Следует отметить, что Настя Каменская, как «русская женщина нового типа», которой «неинтересны» флирт и кокетство (именно такой термин весьма последовательно употребляет Маринина), имела в период до замужества несколько скоротечных романов. Маринина описывает страстное юношеское увлечение Насти Владимиром Соловьевым, включая повторную встречу с ним в романе «Стилист», а также «случайный» романтический эпизод при участии Димы Захарова в «Стечении обстоятельств», включая повторную попытку в романе «Я умер вчера». Небезгрешен и Алексей Чистяков, периодически увлекающийся пышногрудыми брюнетками. Тем не менее никакие временные трудности не в силах разлучить наших героев, к тому же Каменской лень, да и некогда ревновать.

В описании отношений Ханны Вильгельмсен и Сесилии Вибе обращает на себя внимание постоянное подчеркивание их взаимной верности. Эта деталь может носить воспитательный характер как возражение расхожему представлению об изначальной нестабильности однополых браков вследствие якобы врожденной склонности представителей сексуальных меньшинств к промискуитету. Почти фанатичное соблюдение верности также сопряжено начальным нежеланием Ханны «раскрыться» перед друзьями и коллегами. В частной жизни она как бы изолируется от окружающего ее мира, уединяясь с Сесилией в их уютной квартирке.

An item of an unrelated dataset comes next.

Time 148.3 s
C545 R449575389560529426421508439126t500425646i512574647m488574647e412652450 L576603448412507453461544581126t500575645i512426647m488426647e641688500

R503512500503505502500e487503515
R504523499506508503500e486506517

Столь любимый Марининой мотив еды, как символ домашнего уюта, используется также и Холт. Однако создание этого уюта часто перекладывается на плечи мужчин или прислуги. Именно таковы, по сути, функции Ирочки Миловановой в семье Образцовой и Стасова. Холт, в свою очередь, с юмором описывает, как адвокат Карин Борг питается тем, что приготовит ее второй муж, инспектор полиции Хокон Санд. Также характерно, что и у Марининой, и у Холт партнер главной героини обеспечивает ей социальную структуру, в частности, отвечает за приглашение гостей, вкусные обеды и ужины и так далее. В отличие от Насти, которая пользуется помощью Чистякова не только в домашних делах, но и при поимке преступников (начиная с расшифровки фразы «девятое-пятнадцатое» в «Стечении обстоятельств»), Ханна Вильгельмсен жестко разделяет сферы жизни и практически не рассказывает Сесилии о своей работе.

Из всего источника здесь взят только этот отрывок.